The crane can lift 20 tons at a time and uses automatic laser positioning to feed anodes into the refinery at a speed of three meters per second.

Jennifer, president of BHP Olympic Dam, said the crane’s commissioning is evidence of BHP’s commitment to long-term production from the mine.

“The new refinery crane will improve the operational stability and reliability of our refinery, making us safer, more efficient and supporting higher production volumes over the long term,” said Purdie.

“Olympic Dam’s copper cathode is in demand for its quality and purity and is increasingly in demand as an essential product for global decarbonization.”
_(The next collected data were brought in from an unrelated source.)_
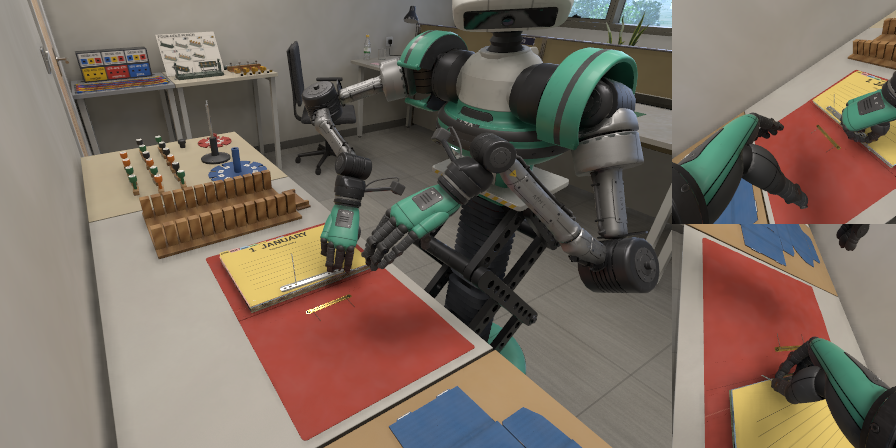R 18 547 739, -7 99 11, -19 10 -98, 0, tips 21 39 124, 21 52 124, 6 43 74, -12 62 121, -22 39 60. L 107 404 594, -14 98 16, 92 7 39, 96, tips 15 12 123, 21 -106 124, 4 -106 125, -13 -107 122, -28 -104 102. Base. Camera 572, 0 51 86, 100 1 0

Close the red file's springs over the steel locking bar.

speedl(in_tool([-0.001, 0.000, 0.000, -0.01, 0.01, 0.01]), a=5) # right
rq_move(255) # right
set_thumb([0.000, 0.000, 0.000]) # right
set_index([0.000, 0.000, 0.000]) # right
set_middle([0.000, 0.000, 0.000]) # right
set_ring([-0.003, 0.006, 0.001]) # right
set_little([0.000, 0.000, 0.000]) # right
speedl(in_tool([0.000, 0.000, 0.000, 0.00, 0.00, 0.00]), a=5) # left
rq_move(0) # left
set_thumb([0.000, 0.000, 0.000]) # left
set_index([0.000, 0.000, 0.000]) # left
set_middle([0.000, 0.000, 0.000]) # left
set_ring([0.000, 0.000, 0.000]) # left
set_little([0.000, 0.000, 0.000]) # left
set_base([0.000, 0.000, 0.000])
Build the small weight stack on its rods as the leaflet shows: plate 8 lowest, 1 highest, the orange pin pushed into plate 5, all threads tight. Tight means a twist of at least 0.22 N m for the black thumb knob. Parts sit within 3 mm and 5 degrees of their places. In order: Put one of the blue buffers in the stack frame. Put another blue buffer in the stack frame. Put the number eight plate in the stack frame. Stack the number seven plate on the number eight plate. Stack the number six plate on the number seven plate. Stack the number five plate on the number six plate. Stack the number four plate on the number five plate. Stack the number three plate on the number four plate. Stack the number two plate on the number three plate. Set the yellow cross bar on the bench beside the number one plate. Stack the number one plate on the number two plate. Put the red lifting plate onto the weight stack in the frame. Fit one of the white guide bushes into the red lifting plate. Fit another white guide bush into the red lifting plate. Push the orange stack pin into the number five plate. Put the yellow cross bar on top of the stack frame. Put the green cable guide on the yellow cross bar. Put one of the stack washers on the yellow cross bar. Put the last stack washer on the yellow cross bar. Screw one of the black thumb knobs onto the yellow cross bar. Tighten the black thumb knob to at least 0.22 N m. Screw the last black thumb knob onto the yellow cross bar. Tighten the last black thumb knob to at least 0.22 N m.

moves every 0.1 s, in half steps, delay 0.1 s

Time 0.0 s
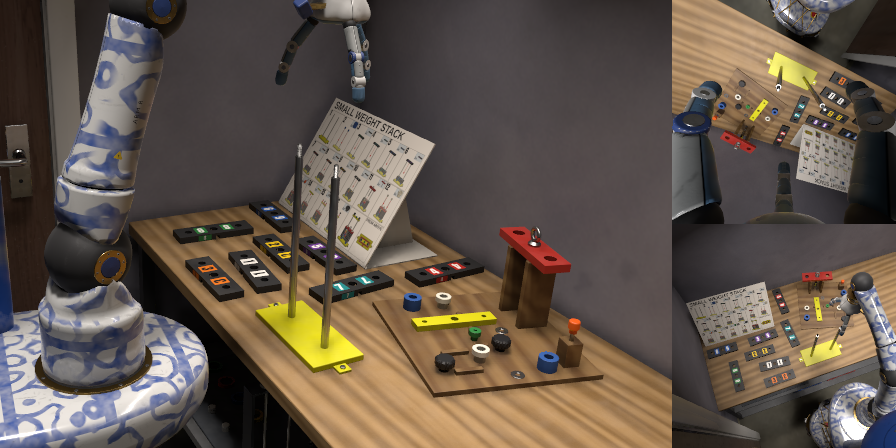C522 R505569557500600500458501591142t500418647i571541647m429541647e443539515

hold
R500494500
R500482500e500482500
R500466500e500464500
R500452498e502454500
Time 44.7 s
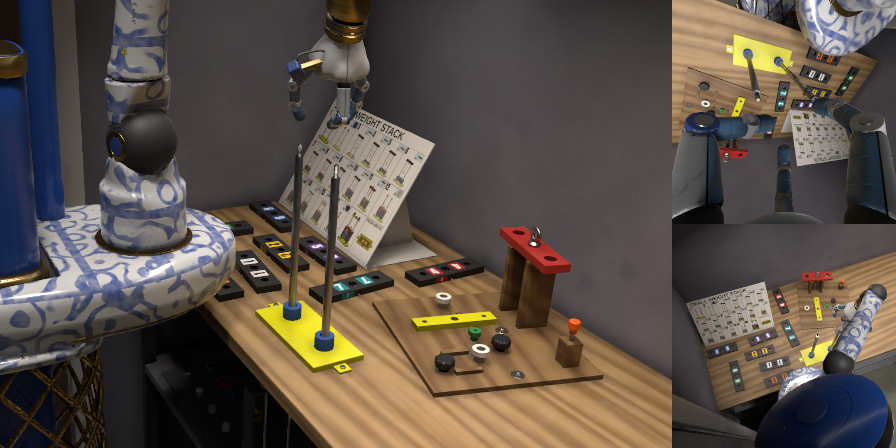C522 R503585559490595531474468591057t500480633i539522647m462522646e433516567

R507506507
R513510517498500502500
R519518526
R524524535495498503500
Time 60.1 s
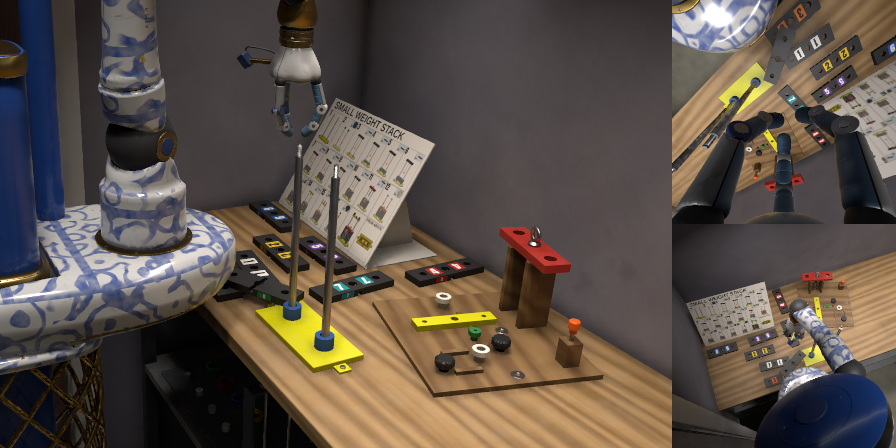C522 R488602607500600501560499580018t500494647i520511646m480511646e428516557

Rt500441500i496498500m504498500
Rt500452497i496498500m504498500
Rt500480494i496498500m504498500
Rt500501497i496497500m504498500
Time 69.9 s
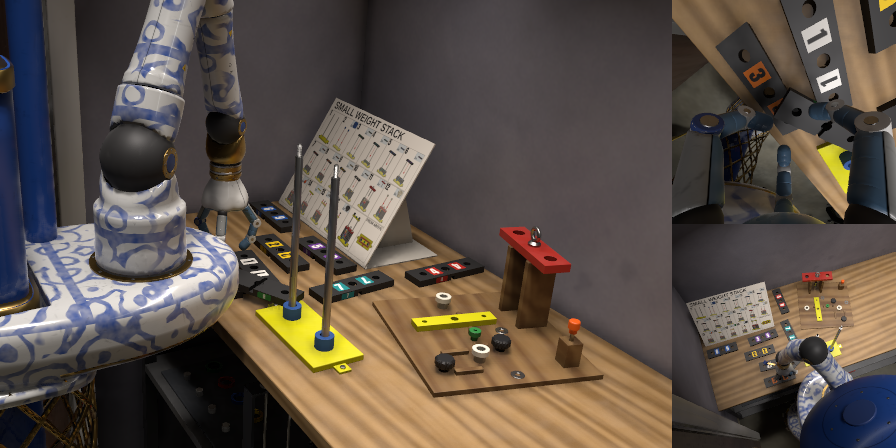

In the latest quarterly study, BHP found that Olympic Dam’s production had increased nearly 25% to 150,000 tons of copper in the nine months ended March 31.

The company expects the mine to produce around 205,000 tons of copper in the 2021 financial year.

Operation of the giant crane is expected to increase production this final quarter.

BHP is expected to undertake major maintenance and shutdown the mine smelter in the next quarter.

The maintenance project will be a $ 500 million operation that will impact future copper production starting in August.

A few months ago, BHP announced that it would not advance the planned expansion of the copper mine on the fallow land by 2.5 billion US dollars.